Insofern dürfte Kien Nghi Ha Recht behalten, wenn er schreibt:

Einwanderungswillige werden als infantile Schüler behandelt, die der westlichen Aufklärung sowie der deutschen Kultur- und Spracherziehung bedürfen. [...] Indem die rassistischen Einschreibungen dieser Gesellschaft unsichtbar gemacht werden, entfallen wichtige Ausgangspunkte für ein machtkritisches Verständnis von Migration, Rassismus und Integration.

Das Zitat stammt aus dem Magazin Hinterland. Den gesamten Artikel von Kien Nghi Ha, der deutsche Integrationspolitik als koloniale Praxis definiert, kann dort auch kostenfrei als PDF heruntergeladen werden. (Danke an Pas für den Hinweis!)

Eine andere Herangehensweise an die Thematik Einbürgerung hat der ehemalige Leiter des Deutschen Instituts für Menschenrechte, Heiner Bielefeldt: Er sieht in einer diskriminierungsfreien, transparenten, rechenschaftspflichtigen und menschenrechtlich-verbindlichen Einbürgerungs- und Integrationspolitik eine Chance zur Gewährleistung kultureller Freiheitsrechte für jedes Subjekt. Im Falle einer solchen Politik, wie Bielefeldt sie ganz sachlich aus einer juristischen, nationalstaatlichen Sichtweise heraus argumentiert, gäbe es keinen Widerspruch zwischen Multikulti, Pluralismus und Leitkultur. Er hält die Forderung einer kulturellen Integrationsleistung des Einbürgerungswilligen für berechtigt, auch wenn er konstatiert, dass Integration in Deutschland als aufoktroyierte Homogenisierung und Entscheidung für Assimilation oder Marginalisierung funktioniert. Eine für Bielefeldt angemesse Integrationsleistung wäre das Bekenntnis zur Verfassung, die allgemein gültige Menschenrechte beinhaltet, das Erlernen der Landessprache und eine Bereitschaft zur Mitverantwortung an der Gesellschaft.

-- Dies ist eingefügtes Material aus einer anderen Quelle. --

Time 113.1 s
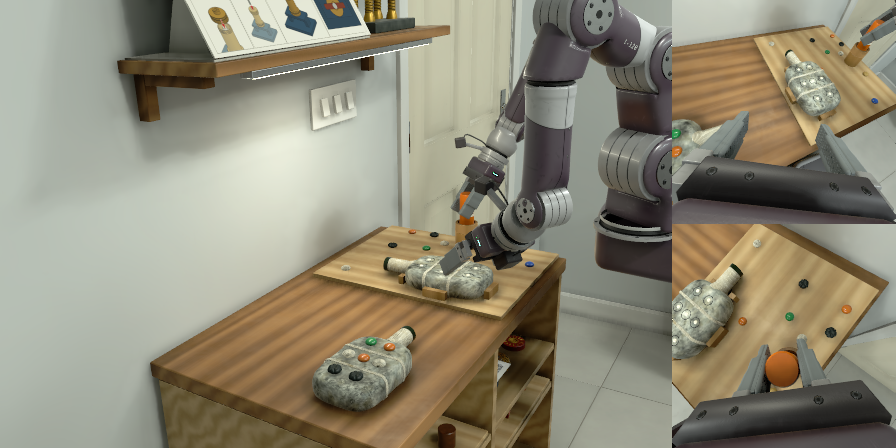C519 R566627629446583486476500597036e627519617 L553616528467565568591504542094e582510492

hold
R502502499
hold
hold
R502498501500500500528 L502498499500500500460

Dennoch erwartet Bielefeldt diese Leistung nicht nur von Einbürgerungswilligen, sondern auch von staatlicher Seite: Die so oft geforderte Loyalität zum deutschen Staat sollte nicht in einem Test überprüft werden. Im Sinne einer freiheitlichen Integrationspolitik sollte sie bei allen Einbürgerungswilligen als gegeben vorausgesetzt werden. Gesinnungsfragen sind ebenso tabu, da sie entwürdigend sind, verfassungswidrige Eingriffe des Staates in das Persönlichkeitsrecht darstellen und damit eine Verletzung des rechtsstaatlichen Prinzips sind – also ein Widerspruch zu den Werten und Normen, zu denen sich Einbürgerungswillige bekennen sollen. Zudem zwingen stigmatisierende Fragen zu Familienbild, Rollenstereotypen und Homosexualität Einbürgerungswille zur Erklärung und Bekräftigung von Werten, die sie für sich selbst bereits als selbstverständlich empfinden (könnten). Außerdem werde damit das Recht auf kulturelle Freheit nicht geachtet. Ein Pauschalverdacht tradiere zudem weiterhin die Diskriminierung bestimmter Personengruppen.

Bielefeldts Ausführungen stehen  beim Deutschen Institut für Menschenrechte ebenfalls zum kostenlosen Download bereit.